В архиве Алексея Максимовича Горького хранится экземпляр рукописи рассказа «Кипяток», предложенный Вадимом Кожевниковым в альманах «Год ХVI», который редактировал Горький. Рукопись иcпещрена редакторскими пометками, которые более всего касались стиля рассказа.
Вадим Михайлович Кожевников вспомнил, что его пригласили к Горькому, который хотел с ним встретиться и поговорить. Но разговора, кстати, так и не получилось. Почему?..

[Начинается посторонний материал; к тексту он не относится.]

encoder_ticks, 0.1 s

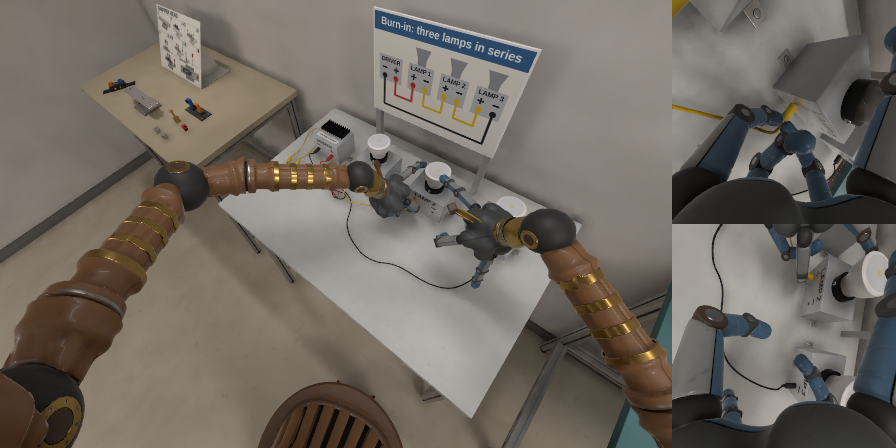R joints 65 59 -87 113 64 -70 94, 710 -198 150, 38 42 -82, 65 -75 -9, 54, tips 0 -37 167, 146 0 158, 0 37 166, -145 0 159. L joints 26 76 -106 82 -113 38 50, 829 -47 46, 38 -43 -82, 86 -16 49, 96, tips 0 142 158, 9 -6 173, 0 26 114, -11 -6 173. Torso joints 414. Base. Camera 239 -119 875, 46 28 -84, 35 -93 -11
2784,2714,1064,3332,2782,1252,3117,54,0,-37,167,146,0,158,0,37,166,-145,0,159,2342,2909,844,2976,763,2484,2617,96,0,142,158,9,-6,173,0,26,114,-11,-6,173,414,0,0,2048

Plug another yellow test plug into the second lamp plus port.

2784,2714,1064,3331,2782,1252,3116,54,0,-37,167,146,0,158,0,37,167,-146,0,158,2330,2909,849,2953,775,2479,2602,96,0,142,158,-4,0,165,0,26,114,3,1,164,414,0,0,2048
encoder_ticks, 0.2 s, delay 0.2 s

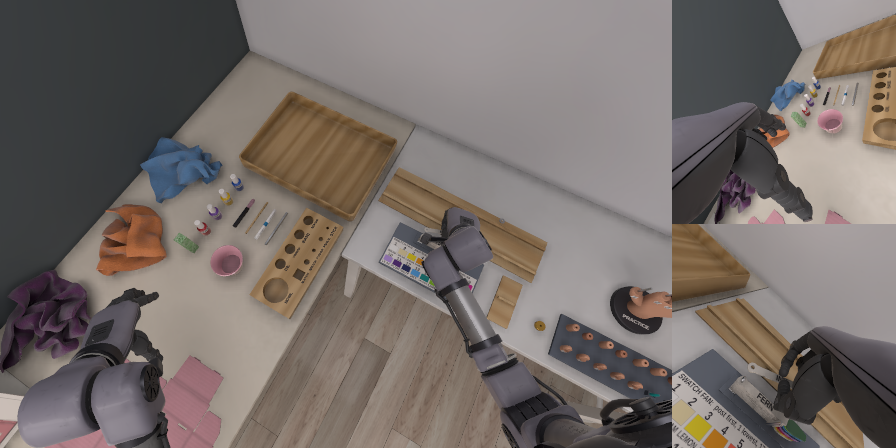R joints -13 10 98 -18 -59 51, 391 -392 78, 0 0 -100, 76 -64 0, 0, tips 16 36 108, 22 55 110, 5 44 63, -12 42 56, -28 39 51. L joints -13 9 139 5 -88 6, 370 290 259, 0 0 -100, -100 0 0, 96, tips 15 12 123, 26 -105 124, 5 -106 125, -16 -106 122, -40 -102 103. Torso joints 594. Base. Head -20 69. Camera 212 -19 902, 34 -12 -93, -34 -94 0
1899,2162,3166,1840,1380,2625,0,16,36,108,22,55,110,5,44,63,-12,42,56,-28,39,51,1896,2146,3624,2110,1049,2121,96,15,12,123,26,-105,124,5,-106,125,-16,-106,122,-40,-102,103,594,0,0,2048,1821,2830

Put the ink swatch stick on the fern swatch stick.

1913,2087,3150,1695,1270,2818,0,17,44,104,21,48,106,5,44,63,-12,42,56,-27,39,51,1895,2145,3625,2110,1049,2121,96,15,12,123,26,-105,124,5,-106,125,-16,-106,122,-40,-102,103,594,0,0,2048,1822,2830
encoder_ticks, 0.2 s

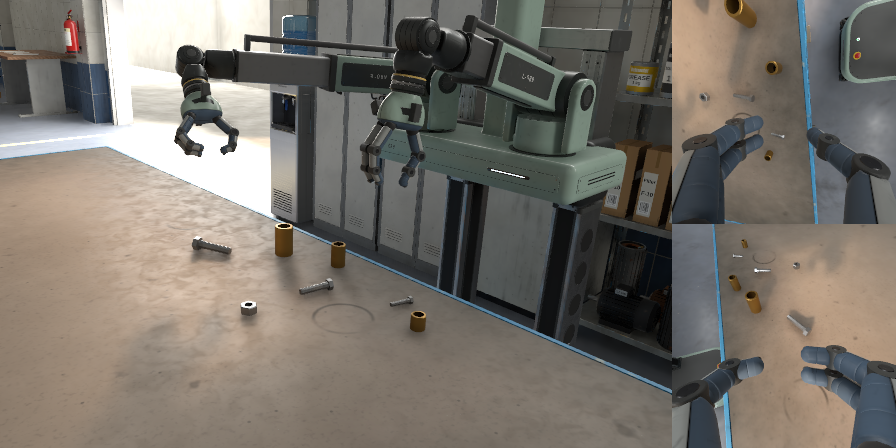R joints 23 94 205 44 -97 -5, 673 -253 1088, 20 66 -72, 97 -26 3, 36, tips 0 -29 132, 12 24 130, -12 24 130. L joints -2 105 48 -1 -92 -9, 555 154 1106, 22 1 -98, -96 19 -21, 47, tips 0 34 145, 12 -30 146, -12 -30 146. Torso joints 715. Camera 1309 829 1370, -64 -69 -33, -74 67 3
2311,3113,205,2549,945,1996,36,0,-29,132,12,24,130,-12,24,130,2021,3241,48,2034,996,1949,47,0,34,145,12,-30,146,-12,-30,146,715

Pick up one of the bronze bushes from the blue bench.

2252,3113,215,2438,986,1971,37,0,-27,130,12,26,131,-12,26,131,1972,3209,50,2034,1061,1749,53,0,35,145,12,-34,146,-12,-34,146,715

Его провели в кабинет писателя, сказав, что Алексей Максимович сейчас придет. И вот дверь открылась и вошел высокий, худой, с обвисшими усами человек в вязаном пуловере.
Поздоровавшись, Горький сел за стол, нацепил очки, и, держа перед собой рукопись, начал с упреков. Особенно в штукарстве.
– Клоп в моей повести, – рассказывал Кожевников, – «визжал, упиваясь кровью», «мухи летали, как ласточки». Во фразе «луна примерзла к обледеневшим ветвям дерева» Горький после слова «луна» поставил галочку и написал слово «кажется».
Я заметил это и тут же спросил, необдуманно /молодо-зелено!